Contrairement à une idée reçue, tous les Parkinsoniens ne tremblent pas et toutes les formes de tremblement ne correspondent pas à la maladie de Parkinson.
Très souvent le tremblement ne concerne qu'un seul côté du corps. Il peut n'arriver qu'après plusieurs années d'évolution de la maladie. Au cours de l'évolution, il concerne les deux côtés, mais il reste alors plus marqué du côté où il a débuté. C'est un tremblement de repos ; il apparaît lorsque la partie du corps concernée n'est pas en mouvement et, dans la plupart des cas, il cesse à l'initiation d'un mouvement volontaire (il peut cependant compliquer celui-ci). Lorsque le tremblement est important (plusieurs centimètres d'amplitude), le mouvement volontaire ne le fait pas disparaître totalement mais il en diminue l'intensité; il perturbe alors le mouvement, mais le cas est rare. Le tremblement disparaît généralement pendant le sommeil et réapparaît dès le réveil.
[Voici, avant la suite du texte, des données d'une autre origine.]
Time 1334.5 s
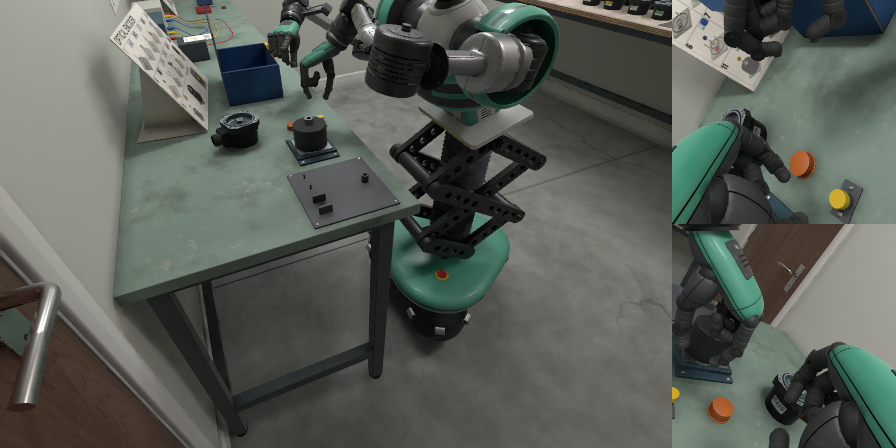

Le tremblement est plus fréquent à l'extrémité des membres et concerne généralement les membres supérieurs, le plus souvent, il s'agit de la main et du poignet, mais il peut ne concerner, par exemple, qu'un seul doigt. Lorsqu'il concerne les membres inférieurs, il se concentre généralement sur le pied. Il peut parfois atteindre la région buccale (langue, lèvres), mais pas la tête (le tremblement de la tête est une forme de tremblement essentiel). Le tremblement est relativement régulier et plutôt ample dans la plupart des cas.
De même que l'akinésie, le tremblement parkinsonien est étroitement corrélé à l'état émotionnel. Une situation de stress, une émotion forte peut l'aggraver considérablement. Le Pr. Pollak, dans son livre sur la maladie de Parkinson, rapporte le cas d'un patient ayant tremblé fortement pendant une demi-heure à l'occasion d'émotions fortes quelques années avant l'apparition des symptômes (il s'agissait peut-être d'une manifestation très précoce de la maladie). Inversement, dans une situation de confort et de sécurité, le tremblement peut être nettement diminué.
La gêne provoquée par le tremblement est extrêmement variable. Certaines personnes, pourtant affectées d'un tremblement important, le ressentent peu et le trouvent d'autant moins gênant qu'il cesse lorsqu'elles veulent bricoler, écrire, etc. D'autres personnes, pourtant affectées d'un tremblement plus faible, ressentent une fébrilité intérieure très désagréable. L'entourage, en revanche, trouve souvent le tremblement gênant.
Le tremblement est bien corrigé par les traitements mais peut réapparaître en situation d'émotion.